How do you run an enterprise forecast that is accurate enough for board-level confidence? By establishing strict stage progression criteria tied to buyer behaviour rather than seller action, and by inspecting committed pipeline at the individual opportunity level rather than accepting aggregate roll-ups. Accurate enterprise forecasting requires: clear stage definitions based on what the buyer has agreed to or demonstrated (a formal evaluation, a signed NDA, a completed security review, an approved business case) rather than what the seller has done; a committed category based on evidence of economic buyer engagement and a specific close timeline — not optimism about deal size; and a rigorous weekly deal review where each committed opportunity is examined for the specific risk that could cause it to slip or not close, with a mitigation plan for each identified risk.

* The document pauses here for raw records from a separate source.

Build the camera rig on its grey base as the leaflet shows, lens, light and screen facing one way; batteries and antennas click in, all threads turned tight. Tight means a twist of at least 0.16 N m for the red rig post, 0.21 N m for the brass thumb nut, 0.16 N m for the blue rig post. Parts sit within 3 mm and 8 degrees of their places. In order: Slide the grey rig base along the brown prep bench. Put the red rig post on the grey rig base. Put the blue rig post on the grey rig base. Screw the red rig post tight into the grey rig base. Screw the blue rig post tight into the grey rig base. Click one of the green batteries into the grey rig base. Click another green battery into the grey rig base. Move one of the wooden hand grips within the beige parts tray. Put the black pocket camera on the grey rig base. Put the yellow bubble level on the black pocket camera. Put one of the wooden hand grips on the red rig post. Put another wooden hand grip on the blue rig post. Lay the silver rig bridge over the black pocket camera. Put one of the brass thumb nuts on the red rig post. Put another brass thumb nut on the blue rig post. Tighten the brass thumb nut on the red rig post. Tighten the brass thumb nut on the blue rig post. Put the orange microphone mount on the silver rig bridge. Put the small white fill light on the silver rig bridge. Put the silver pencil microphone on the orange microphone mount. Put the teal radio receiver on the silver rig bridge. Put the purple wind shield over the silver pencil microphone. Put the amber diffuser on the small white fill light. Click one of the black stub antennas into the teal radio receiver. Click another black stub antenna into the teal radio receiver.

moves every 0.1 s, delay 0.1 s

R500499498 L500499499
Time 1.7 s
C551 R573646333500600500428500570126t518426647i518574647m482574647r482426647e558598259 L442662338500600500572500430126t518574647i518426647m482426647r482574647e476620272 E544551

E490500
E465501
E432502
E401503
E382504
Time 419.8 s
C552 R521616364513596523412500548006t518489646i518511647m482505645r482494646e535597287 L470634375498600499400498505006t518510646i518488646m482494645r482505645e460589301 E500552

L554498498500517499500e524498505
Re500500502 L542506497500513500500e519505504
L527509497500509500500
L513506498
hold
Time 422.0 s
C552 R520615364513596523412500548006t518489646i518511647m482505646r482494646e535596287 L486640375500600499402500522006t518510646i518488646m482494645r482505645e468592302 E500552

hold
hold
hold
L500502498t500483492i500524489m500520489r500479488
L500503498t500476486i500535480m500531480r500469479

The most common enterprise forecast failure is calling deals as committed before the economic buyer is confirmed — large enterprise deals frequently stall when the business champion lacks the authority to close without a senior executive engagement that was never achieved.
How do you develop an enterprise AE who has strong relationships but consistently loses competitive evaluations? By diagnosing the specific loss pattern — the stage at which competitive deals are being lost, the win/loss themes, and the gap in the AE's competitive strategy — before prescribing development. Relationship-strong AEs who lose competitive evaluations typically fall into one of three patterns: they win the champion but never access the economic buyer (the champion cannot close the deal internally against a competing vendor the economic buyer prefers); they fail to differentiate effectively against competitive alternatives in the formal evaluation (their demonstrations are feature-based rather than outcome-differentiated); or they lose on commercial terms (the deal structure and pricing do not survive procurement). Each has a different coaching response: economic buyer access requires coaching on multi-threading and executive sponsorship; differentiation requires demonstration coaching and competitive positioning work; commercial loss requires proposal and negotiation coaching. Prescribing generic development without the loss diagnosis produces unfocused coaching that does not address the actual gap.